As for the complexity, I have just been reading a brief from Prescient, the pension advisers. Let me just give you a taste of the comments as they apply to employer contributions for directors of investment companies. Page BIM 46005 refers to CTM 08340 in the Corporation Tax Manual. CTM 08340 in turn refers to IM 8053 to IM 8057 to IM 8060. But these references refer to a manual that has been withdrawn. Apparently it will be amalgamated with some other manual but no date has been given for when this will be issued. When pressed for clarification, the Revenue replied: "The investment company guidance will broadly follow the BIM guidance and you should be able to get a steer from there".
Gee thanks. If that all sounds a bit nerdy, consider this. When the new rules were brought out, it seemed that people could build up pension pots which, if they died early, could be transferred to their children's pensions. Now that will be taxed. OK, you might think, it would be part of the estate and be taxed at 40 per cent. Er, no. It will be much higher because you pay tax back both on the unused pot as well as the estate.
So what happens next? The pension industry is moving in the right direction but is burdened by huge complexity. This is the fault of the Chancellor. Not only does he behave in an almost abusive way towards the industry, he is treating the private sector workers much worse than the public sector ones, for it cannot be right that he can get a better pension than anyone in the private sector is allowed to save for. But he cannot fix the problem because he has in fair measure caused it. So simplifying pension regulation will have to be done by someone else.
The dismal science gets into our hearts and minds
Anyone who believes economists only concern themselves with neo-classical endogenous growth theory - as in the speech Ed Balls wrote for Gordon Brown when he was still in opposition - should glance down the list of papers being delivered to the Royal Economic Society's annual conference this week. They show how economics can not only explain some aspects of human behaviour but guide policies to make them more effective.
For example, on the NHS, there is a paper by Professor Neil Rickman and others showing how financial incentives and risk management in hospitals can help cut the instance of infections such as MRSA. Meanwhile, Professor Alvin Roth will demonstrate how market systems can help ease the shortages of kidneys for transplant. He will also show how New York and Boston have adopted a new system for parental choice of schools.

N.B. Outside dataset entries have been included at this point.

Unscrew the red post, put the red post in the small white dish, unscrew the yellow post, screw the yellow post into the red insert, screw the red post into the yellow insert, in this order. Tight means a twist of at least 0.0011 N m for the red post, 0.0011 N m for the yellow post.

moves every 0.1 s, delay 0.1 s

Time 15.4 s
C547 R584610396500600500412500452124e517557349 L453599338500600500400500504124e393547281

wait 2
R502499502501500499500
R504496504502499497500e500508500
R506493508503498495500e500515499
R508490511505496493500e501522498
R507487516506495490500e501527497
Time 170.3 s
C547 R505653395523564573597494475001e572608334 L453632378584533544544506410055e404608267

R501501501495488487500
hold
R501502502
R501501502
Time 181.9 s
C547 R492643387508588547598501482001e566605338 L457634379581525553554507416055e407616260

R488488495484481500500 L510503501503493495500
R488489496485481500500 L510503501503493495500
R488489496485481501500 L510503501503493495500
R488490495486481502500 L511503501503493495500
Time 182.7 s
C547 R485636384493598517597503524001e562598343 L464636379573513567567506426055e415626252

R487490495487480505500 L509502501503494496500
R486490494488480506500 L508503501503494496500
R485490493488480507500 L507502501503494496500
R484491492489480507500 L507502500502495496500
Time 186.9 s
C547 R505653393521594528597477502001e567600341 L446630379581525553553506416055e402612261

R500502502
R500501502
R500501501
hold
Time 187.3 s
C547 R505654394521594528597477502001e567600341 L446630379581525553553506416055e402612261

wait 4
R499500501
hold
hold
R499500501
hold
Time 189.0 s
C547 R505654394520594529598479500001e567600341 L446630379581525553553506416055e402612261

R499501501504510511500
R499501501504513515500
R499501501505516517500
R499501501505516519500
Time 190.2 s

Other papers look at more quirky aspects of the way we make our choices. For example, students who are friends tend to pick the same company for their mobile phones. If that is unsurprising, what about the finding that Italian students tend to pick the same operator as their mothers rather than their fathers?
Another example is how women change their behaviour if they think they are likely to get divorced - they increase their hours at work - and when households default on their debts. Apparently, people tend to default not because they genuinely cannot pay but because, weighing up the benefits and penalties, they decide whether it is advantageous to do so.
The range of these papers is extraordinary. Aside from the examples cited above, they look at big issues such as happiness across Europe (despite the stereo-types, Scandinavians are happier than Mediterraneans) and the impact of religion on behaviour. And they look at smaller issues such as how contestants on TV quiz shows make their decisions.
The common theme, though, is how broad the subject of economics has become and how it can help us all understand how the world works. I should disclose that I am on the Royal Economic Society's council, but I do believe that the more it can get this message across, the more likely it is that policy makers will make better decisions... even if it is just how to sell mobile phone services to Italian mothers.